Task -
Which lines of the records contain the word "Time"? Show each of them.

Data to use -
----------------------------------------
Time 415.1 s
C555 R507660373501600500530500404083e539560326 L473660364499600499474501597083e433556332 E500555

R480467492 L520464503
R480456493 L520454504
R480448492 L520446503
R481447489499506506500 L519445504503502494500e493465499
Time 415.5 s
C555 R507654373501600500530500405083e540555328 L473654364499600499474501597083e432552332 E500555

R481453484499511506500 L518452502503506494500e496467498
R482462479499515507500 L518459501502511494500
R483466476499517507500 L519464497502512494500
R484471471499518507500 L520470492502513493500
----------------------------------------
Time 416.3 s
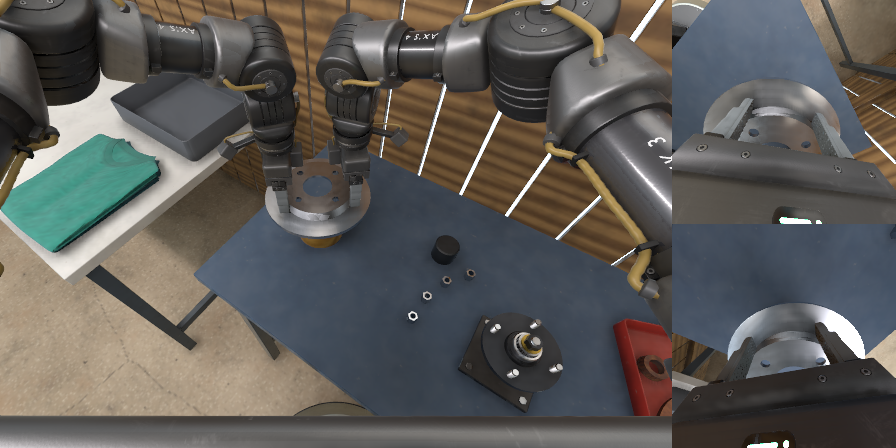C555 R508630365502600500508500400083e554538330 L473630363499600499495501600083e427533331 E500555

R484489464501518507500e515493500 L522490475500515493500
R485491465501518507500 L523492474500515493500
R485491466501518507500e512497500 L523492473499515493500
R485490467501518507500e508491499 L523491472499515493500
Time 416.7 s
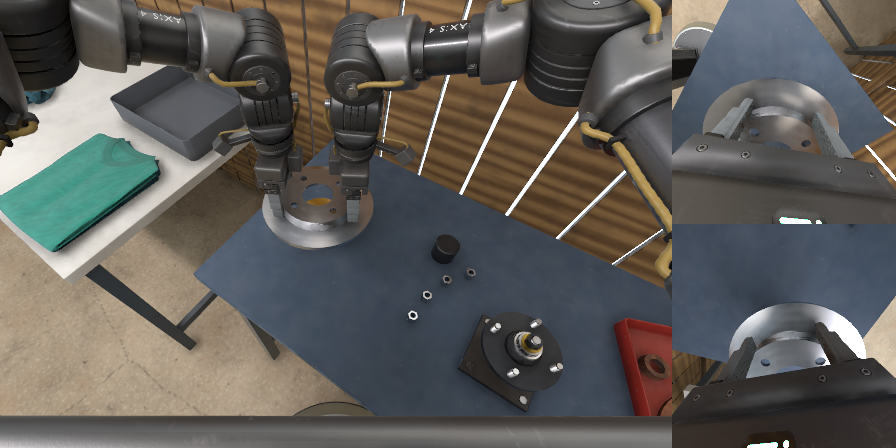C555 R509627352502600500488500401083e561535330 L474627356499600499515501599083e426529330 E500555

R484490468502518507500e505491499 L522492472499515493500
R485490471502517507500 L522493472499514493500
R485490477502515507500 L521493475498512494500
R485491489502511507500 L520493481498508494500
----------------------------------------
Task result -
Time 415.1 s
Time 415.5 s
Time 416.3 s
Time 416.7 s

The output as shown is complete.